In short, the strategy is just to make sure your knights rest whenever they lose their rested buff (since at that point they lose stamina every tile, and you can only recover 30 by resting), and make sure they don't stray too far from one another. Even playing extremely passive like this, I would only get three or four cwaves per floor. This in contrast to my first playthrough, where I rushed through floors which allowed me to get it done in two cwaves, but gave me oodles of tcorruption from exhaustion. So the game is really trivial if you know what you are doing, but the default way of playing will punish players heavily. Especially since leaving monsters alive (as you might do in a rush) makes subsequent floors harder.
[Curses]
While the curses are fun from a H-perspective, mechanically the curses are very weak. In fact, as mentioned above, the optimal strategy is to embrace as many curses as you can to give you as many time as you like to clear floors. Some curses don't matter at all, such as rope-bunny (minor lust gain when getting the tied up status effect), or exhibitionist (minor lust gain when in a room that is currently being scryed). Others seem like they should have an effect, but don't really matter, such as scatterbrained (lower stats while disarming traps) or weakness of the mind (temporary corruption when getting the dazed status effect). Then I also had a bunch of hidden curses, which meant they were so situational that they didn't manifest even once during my entire playthrough (I had a lot of those, since I actively wanted as many curses as possible to see what they do).
[H-Content]
There are a few H-scenes, but they are few and far between and some require a lot of work to unlock. The bulk of the content comes from the curses above and the effect on the mental status of the knights. Unfortunately, mental changes aren't shown that clearly (no special scenes). They do affect the in-camp behaviour, but you're unlikely to notice. they also fluctuate very heavily. In a couple "therapy sessions", you can make the proud idealistic knight forget all about those ideals, but nothing will change. Their desires also don't matter. Sure they need desires to learn skills manually, but you will be primarily imprinting from scrolls anyway.
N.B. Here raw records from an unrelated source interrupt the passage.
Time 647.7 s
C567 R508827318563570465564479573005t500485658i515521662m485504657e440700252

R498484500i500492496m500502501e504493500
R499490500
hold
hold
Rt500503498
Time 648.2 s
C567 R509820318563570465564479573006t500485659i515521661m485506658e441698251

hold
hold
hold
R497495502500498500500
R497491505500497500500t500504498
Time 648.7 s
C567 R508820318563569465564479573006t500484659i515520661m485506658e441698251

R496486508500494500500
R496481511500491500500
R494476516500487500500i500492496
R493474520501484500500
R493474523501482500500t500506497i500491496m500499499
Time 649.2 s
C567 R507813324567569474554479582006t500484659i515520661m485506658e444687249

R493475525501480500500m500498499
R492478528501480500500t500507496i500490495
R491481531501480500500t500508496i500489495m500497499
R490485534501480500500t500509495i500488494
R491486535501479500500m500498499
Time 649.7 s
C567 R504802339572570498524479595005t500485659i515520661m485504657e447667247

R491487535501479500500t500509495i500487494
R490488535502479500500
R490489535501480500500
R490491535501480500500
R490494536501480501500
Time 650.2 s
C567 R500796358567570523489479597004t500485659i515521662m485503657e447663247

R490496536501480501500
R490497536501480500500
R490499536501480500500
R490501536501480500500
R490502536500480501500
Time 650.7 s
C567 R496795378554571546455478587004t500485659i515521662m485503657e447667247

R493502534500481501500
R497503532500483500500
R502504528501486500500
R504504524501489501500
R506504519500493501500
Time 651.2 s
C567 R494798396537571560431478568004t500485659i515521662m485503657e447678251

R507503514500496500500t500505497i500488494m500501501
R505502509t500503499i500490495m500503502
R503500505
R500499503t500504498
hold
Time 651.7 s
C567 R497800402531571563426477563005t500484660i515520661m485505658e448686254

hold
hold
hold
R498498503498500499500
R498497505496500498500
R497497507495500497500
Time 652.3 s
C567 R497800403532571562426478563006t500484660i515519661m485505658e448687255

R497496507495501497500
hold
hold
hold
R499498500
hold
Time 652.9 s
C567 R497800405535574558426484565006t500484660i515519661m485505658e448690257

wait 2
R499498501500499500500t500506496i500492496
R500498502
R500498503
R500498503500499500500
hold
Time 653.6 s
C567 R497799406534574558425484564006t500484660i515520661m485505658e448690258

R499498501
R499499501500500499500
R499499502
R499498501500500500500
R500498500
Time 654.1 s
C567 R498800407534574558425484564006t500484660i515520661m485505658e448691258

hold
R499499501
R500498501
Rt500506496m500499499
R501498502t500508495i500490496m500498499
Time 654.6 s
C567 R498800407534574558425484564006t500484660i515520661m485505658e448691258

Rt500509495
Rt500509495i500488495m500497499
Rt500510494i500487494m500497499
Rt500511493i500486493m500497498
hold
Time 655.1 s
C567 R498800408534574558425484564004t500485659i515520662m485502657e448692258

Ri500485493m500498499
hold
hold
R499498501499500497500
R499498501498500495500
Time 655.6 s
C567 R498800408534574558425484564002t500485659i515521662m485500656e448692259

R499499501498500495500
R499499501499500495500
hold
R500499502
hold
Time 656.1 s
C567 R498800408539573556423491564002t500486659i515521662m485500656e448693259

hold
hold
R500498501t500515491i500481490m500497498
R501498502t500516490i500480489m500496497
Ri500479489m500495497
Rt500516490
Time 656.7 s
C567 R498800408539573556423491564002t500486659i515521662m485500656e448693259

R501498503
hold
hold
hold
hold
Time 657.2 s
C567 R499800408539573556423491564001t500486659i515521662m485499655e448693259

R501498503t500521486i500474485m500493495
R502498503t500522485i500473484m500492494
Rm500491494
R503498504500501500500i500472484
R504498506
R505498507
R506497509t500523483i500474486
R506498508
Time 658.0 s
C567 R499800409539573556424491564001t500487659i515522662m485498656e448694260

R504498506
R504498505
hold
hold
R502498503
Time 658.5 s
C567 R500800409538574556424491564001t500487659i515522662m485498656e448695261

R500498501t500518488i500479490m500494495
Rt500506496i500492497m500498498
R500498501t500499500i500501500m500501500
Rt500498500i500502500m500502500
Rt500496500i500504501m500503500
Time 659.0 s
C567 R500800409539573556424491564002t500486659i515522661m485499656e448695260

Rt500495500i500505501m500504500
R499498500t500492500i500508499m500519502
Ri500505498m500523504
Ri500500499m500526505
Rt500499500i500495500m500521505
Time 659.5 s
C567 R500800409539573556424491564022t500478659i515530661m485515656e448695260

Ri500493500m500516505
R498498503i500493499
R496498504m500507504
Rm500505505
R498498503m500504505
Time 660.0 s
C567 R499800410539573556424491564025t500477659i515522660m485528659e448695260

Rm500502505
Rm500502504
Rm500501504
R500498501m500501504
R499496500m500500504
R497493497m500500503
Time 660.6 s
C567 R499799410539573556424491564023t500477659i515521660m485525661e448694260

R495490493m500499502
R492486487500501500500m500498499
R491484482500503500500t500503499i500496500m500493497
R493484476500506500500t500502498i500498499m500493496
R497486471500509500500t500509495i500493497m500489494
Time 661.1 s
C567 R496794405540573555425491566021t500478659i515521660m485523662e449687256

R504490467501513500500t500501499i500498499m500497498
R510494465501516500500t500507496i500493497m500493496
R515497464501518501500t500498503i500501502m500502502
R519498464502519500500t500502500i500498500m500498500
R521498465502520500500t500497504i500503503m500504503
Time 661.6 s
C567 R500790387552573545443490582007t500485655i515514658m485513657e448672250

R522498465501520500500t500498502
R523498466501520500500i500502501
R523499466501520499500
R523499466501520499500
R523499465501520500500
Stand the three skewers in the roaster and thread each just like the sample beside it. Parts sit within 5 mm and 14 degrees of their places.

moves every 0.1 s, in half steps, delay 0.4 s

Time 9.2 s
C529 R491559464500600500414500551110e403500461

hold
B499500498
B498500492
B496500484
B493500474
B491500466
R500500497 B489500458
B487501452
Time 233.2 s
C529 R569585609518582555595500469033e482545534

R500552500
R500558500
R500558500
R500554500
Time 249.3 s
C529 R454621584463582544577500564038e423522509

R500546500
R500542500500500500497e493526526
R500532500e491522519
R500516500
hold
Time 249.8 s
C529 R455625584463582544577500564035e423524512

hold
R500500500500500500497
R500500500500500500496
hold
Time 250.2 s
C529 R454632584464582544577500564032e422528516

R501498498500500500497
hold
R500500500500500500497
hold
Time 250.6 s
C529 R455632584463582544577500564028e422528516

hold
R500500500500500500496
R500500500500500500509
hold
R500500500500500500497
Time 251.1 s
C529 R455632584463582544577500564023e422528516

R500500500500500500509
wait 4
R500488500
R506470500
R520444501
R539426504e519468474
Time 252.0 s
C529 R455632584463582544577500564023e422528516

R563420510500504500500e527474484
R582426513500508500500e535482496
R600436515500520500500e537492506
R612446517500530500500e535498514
It's really a shame that embracing curses doesn't affect the knights more in camp, and that drives and desires are both easy to manipulate and have little effect. The curses are also hit and miss, getting a knight to embrace exhibitionism is fun, but I don't think anyone has a saboteur fetish.
Also, in theory there are a bunch of text events during combat or traps. Those are just text however, and you can safely ignore them (see the combat mechanics section above). But it's still content I guess.
[Bugs]
As always, games have bugs. There are some minor ones, (TAB-button not working, or incorrect ordering of UI nodes) and some larger ones (sometimes curses gained persist when restarting a floor, you can keep researching during the day to skip dungeon time and stay at camp). I didn't encounter any that are game breaking, though.
[Summary]
Good basis for a game, with very good dialogues and scene setting but mediocre dungeon mechanics. The UI and tutorialization especially needs some work. However, I do look forward to new content, and think it's a solid base for a very good game (if you're into mind control).
Note that the rating is conditional on the fact that it's only an alpha, and is heavily carried by the promising future the game seems to have.